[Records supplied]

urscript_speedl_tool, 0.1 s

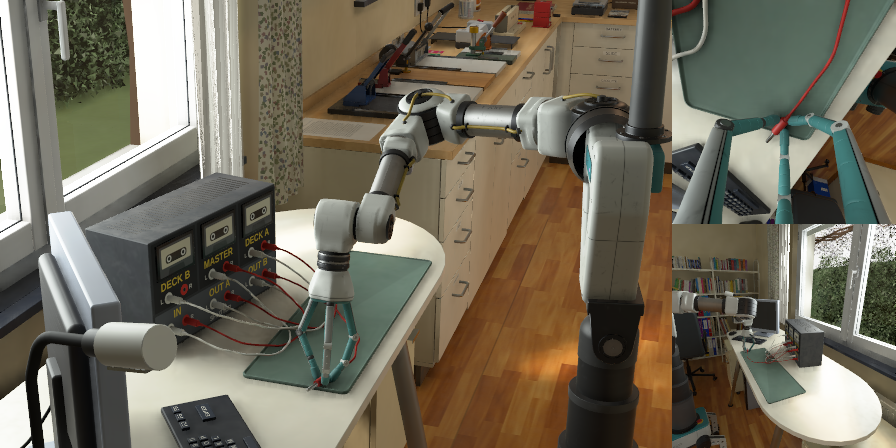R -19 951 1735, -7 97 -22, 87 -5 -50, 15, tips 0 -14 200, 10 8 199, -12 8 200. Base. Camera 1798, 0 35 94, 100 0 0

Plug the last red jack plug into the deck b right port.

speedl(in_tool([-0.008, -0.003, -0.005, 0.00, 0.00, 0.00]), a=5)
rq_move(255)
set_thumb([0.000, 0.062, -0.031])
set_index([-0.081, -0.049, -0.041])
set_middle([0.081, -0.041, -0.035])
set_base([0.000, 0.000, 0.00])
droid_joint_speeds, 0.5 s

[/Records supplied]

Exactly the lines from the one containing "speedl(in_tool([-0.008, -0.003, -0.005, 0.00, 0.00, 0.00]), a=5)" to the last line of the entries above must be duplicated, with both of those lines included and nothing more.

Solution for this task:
speedl(in_tool([-0.008, -0.003, -0.005, 0.00, 0.00, 0.00]), a=5)
rq_move(255)
set_thumb([0.000, 0.062, -0.031])
set_index([-0.081, -0.049, -0.041])
set_middle([0.081, -0.041, -0.035])
set_base([0.000, 0.000, 0.00])
droid_joint_speeds, 0.5 s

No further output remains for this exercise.